— Хорошо! Хорошо! Что еще?
И вот он сжимает в руках белый кулек. Сдачу — пригоршню монет — ему опустили прямо в карман. Усы уже не могут сдержать улыбки. Пробуют, но ничего не выходит. Мальчик убегает обратно.
В толпе ему мерещатся глаза отца — тот, больной, лежит на кровати… Несколько раз то там, то здесь вспыхивал и гас перед ним зеленый свет. Он больше не торопится. Он бродит по улицам, плутает, старается выбирать дорогу подлиннее. Делает это почти машинально. Бес-со-зна-тель-но. И все-таки, как тут ни тяни, добирается до своего квартала в верхнюю часть города. Ребятня, попадающаяся на улице, бежит за ним по мостовой. Знакомые по играм мальчишки первыми обступают его, обнюхивают, чуя запах пирожных. Выросший перед ним лес протянутых рук, раскрытых ладоней хищно окружает его. Прибежавший на помощь Тадзи хочет его защитить. Но Родван, весь в каком-то нервном возбуждении, сам начал раздавать содержимое своего кулька. Ребята просто вопят от радости. И вдруг он увлекает всю ораву за собой на соседнюю улицу. Там на дальнем углу стоит человек, который, едва их увидел, надсадно закричал фальцетом, крутя в руках трещотку:
— А вот кому разные сладости!
Пока его подслеповатые глаза разглядывали мальчишек, те уже выстроились в ряд перед лотком, с жадностью взирая на его содержимое. Родван тоже подошел, все уставились на него в ожидании. Продавец ждал, сонно покачивая головой. А Родван спокойно, с достоинством стал брать из его лотка тянучки и вафли и раздавать ребятам. Потом заплатил и убежал. «Плевать на все. Плевать на все. Позабавиться, да и ладно. Чего ломать голову?» Он отдал остатки добытого сокровища Тадзи, и тот, важничая, преисполненный чувства собственной значимости, не захотел больше играть с мальчишками. У него никогда еще не было столько денег, столько разных монет — и больших, и малых… «Пусть упивается, пусть важничает». Родвану теперь на все это наплевать, его не перестает волновать другое. Остальные ребята даже понятия не имеют о том, в каком таинственном, недосягаемом ни для кого из них пространстве он сейчас пребывает, огражденный от всех глубинами своей свободы…
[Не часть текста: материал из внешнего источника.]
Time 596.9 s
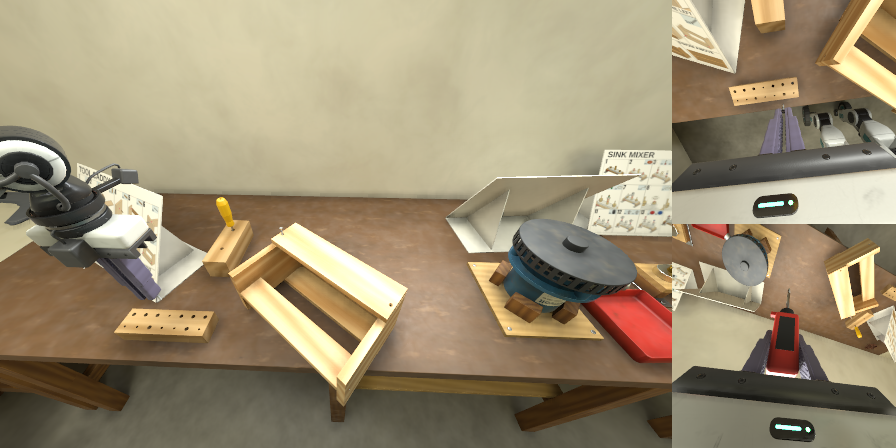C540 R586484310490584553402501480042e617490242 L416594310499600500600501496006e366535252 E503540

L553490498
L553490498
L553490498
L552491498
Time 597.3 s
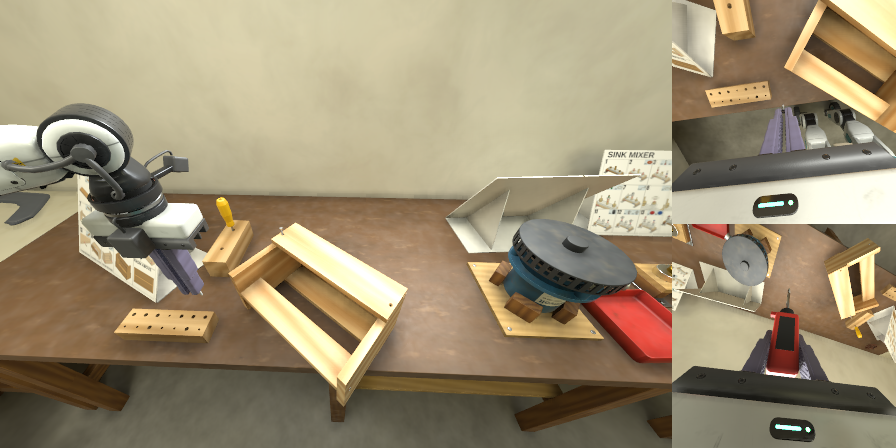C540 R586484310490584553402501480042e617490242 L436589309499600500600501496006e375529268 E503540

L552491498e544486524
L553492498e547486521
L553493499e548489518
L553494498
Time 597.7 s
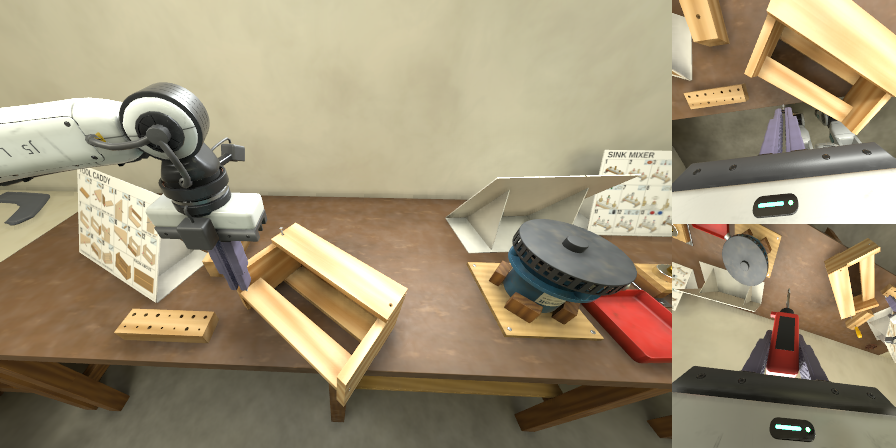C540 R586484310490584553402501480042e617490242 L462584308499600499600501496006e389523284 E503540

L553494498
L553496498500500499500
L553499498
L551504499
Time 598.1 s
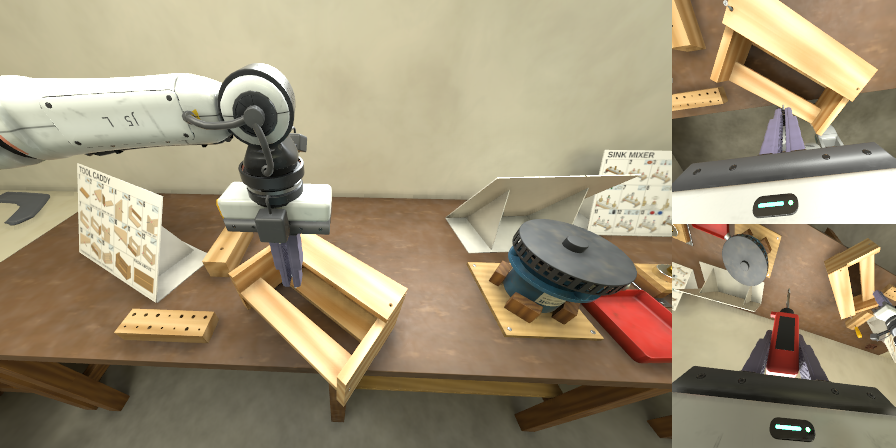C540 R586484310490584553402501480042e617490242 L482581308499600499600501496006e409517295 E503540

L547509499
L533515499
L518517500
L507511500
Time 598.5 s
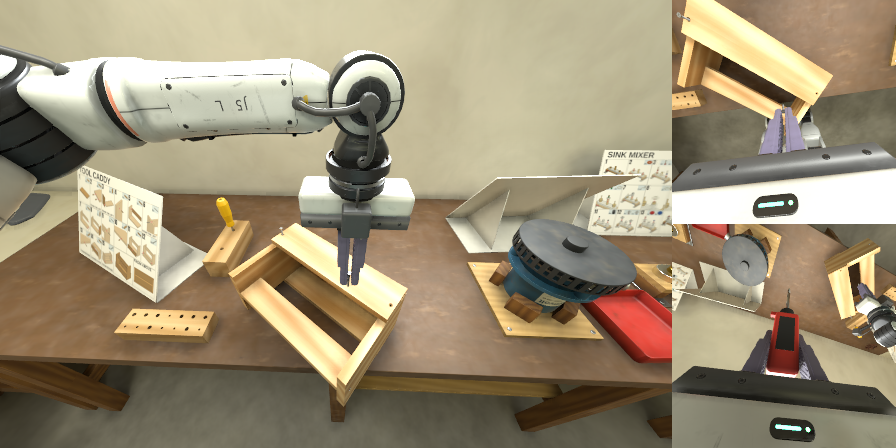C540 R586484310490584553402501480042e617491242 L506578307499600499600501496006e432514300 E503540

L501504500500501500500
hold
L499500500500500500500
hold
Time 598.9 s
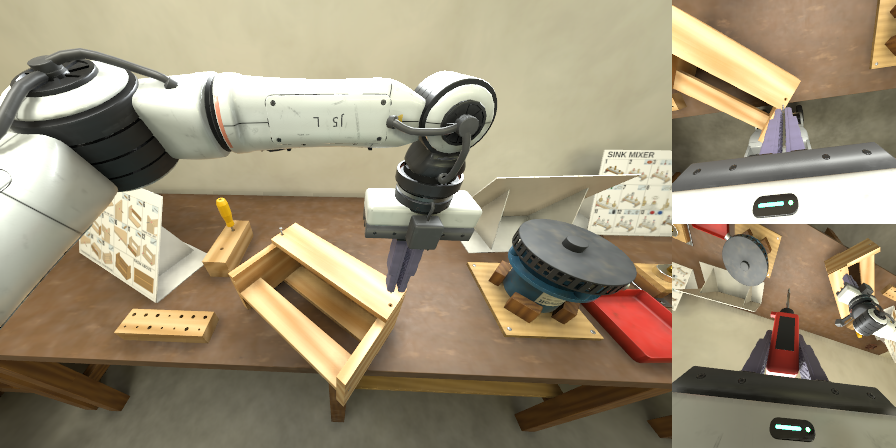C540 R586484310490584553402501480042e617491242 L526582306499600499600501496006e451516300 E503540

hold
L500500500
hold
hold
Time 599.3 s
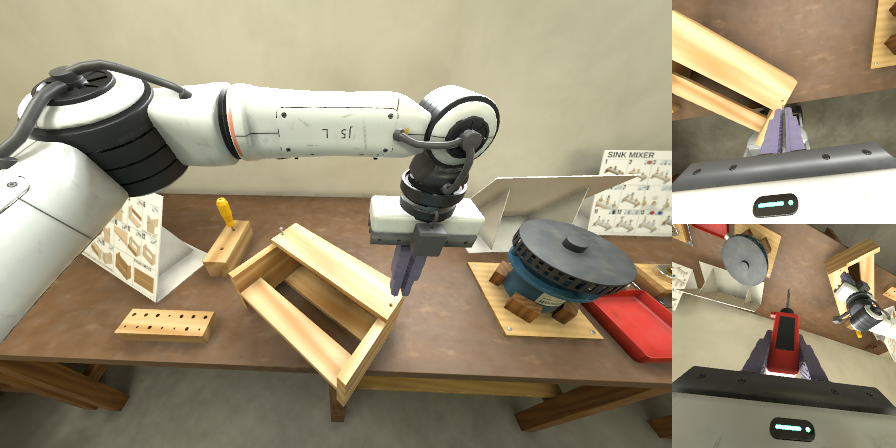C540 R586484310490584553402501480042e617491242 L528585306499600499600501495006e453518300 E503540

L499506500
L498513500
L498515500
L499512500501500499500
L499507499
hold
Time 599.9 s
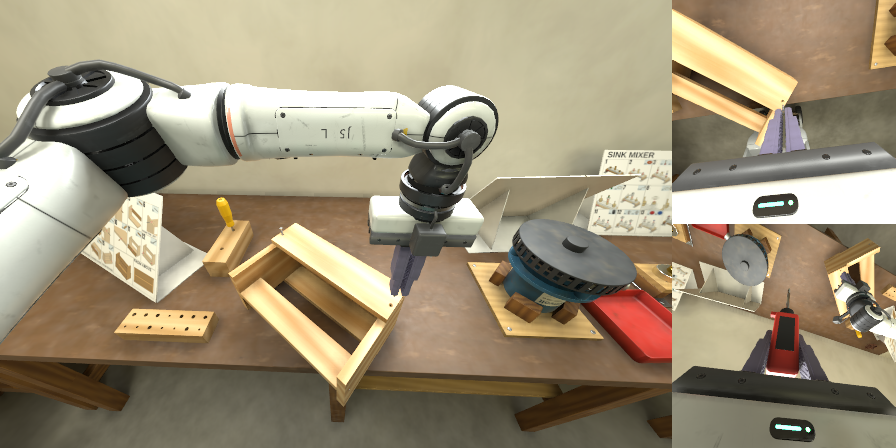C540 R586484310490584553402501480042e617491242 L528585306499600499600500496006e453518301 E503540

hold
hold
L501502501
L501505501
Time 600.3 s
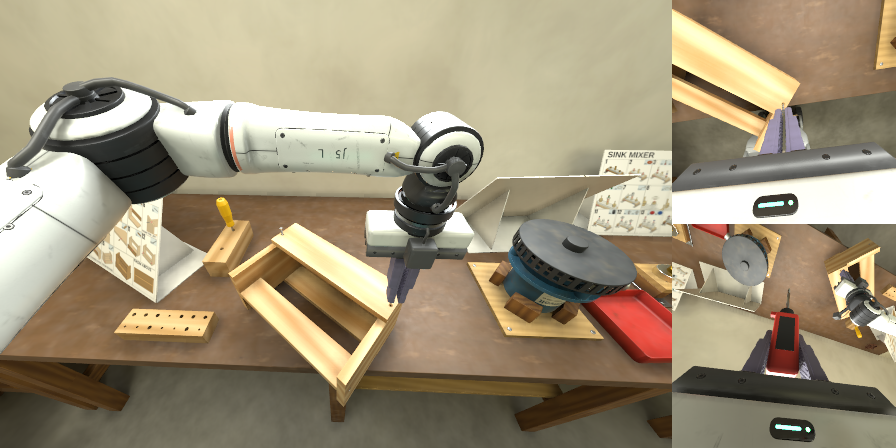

И вечером его все еще не оставляет это чувство. Когда Родван присоединяется к ребячьей стае, он начинает грызться с ними, беспрерывно цепляется к ним, придирается, становится все агрессивнее, и наконец, когда никто не выдерживает и последний из мальчишек убегает, Родван и Тадзи остаются вдвоем, не зная, что делать дальше. Они молча переглядываются. Прямо на них, выплывая из темных разрывов облаков и распуская на небе свой белый цветок, смотрит луна. Они показывают ей язык. Потом строят друг другу рожи. Каждый старается передразнить другого как можно быстрее. Их разбирает безумный смех. Родван предлагает пересчитать их состояние. Его дружок, у которого хранился этот клад, садится на край тротуара.
Он звенит монетами, потом прерывает счет, нахмурив лоб. Поднимает голову и спрашивает:
— Как это тебе удалось раздобыть столько денег?
Он и восхищен, и несколько даже обеспокоен.
— Я напал на дракона, в его пещере. И забрал у него часть сокровищ, — отвечает Родван.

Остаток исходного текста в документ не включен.